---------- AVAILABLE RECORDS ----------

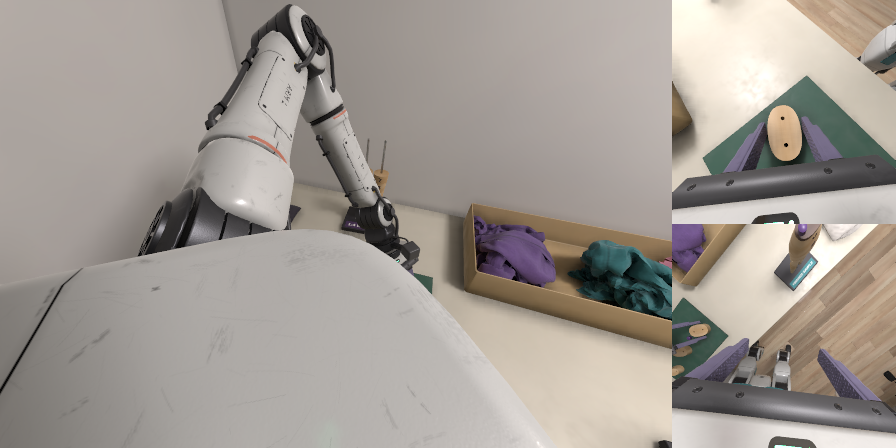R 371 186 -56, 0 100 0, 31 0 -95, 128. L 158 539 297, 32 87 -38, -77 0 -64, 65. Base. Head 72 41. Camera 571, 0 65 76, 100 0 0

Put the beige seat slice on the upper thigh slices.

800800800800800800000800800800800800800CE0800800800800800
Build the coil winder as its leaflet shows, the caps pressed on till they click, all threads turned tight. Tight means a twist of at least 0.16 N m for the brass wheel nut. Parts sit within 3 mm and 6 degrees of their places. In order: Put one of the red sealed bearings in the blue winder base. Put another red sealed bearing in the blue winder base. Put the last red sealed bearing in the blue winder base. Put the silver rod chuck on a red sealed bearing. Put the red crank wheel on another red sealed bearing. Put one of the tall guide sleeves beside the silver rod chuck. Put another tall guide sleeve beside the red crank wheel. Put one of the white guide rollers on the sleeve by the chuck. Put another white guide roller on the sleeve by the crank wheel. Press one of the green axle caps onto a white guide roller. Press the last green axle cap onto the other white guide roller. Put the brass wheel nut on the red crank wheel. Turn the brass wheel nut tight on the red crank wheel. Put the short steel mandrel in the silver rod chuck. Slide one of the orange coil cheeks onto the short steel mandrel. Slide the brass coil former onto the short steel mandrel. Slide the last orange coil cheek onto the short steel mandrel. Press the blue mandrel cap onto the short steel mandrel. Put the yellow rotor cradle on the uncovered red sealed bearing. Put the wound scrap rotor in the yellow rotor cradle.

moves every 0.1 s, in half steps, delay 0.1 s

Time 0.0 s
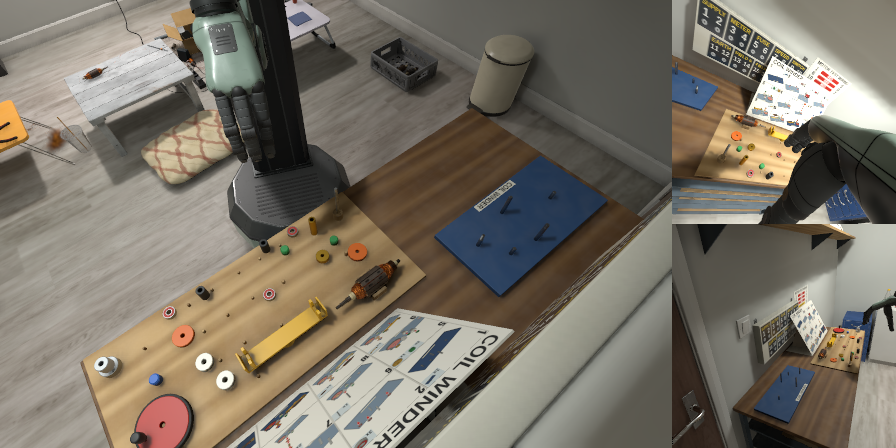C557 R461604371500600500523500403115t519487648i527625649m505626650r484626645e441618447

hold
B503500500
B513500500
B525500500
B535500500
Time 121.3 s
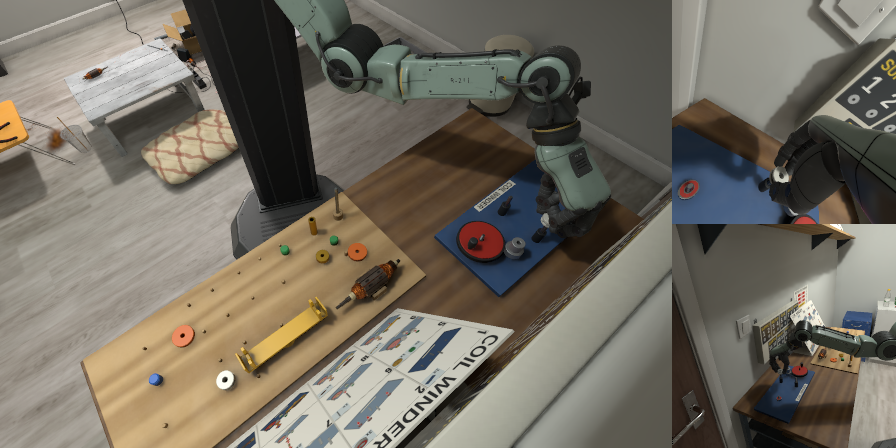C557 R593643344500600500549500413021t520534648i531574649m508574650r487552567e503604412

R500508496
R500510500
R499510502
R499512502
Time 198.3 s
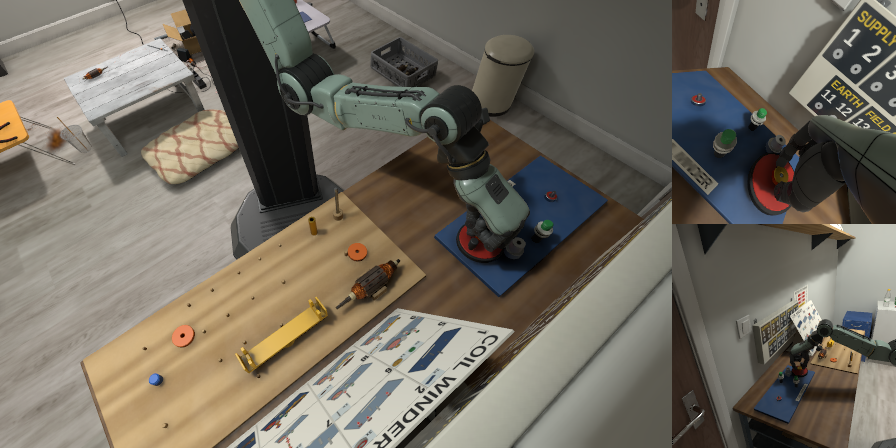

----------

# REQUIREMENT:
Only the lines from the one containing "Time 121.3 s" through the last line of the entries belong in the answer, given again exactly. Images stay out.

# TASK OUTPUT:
Time 121.3 s
C557 R593643344500600500549500413021t520534648i531574649m508574650r487552567e503604412

R500508496
R500510500
R499510502
R499512502
Time 198.3 s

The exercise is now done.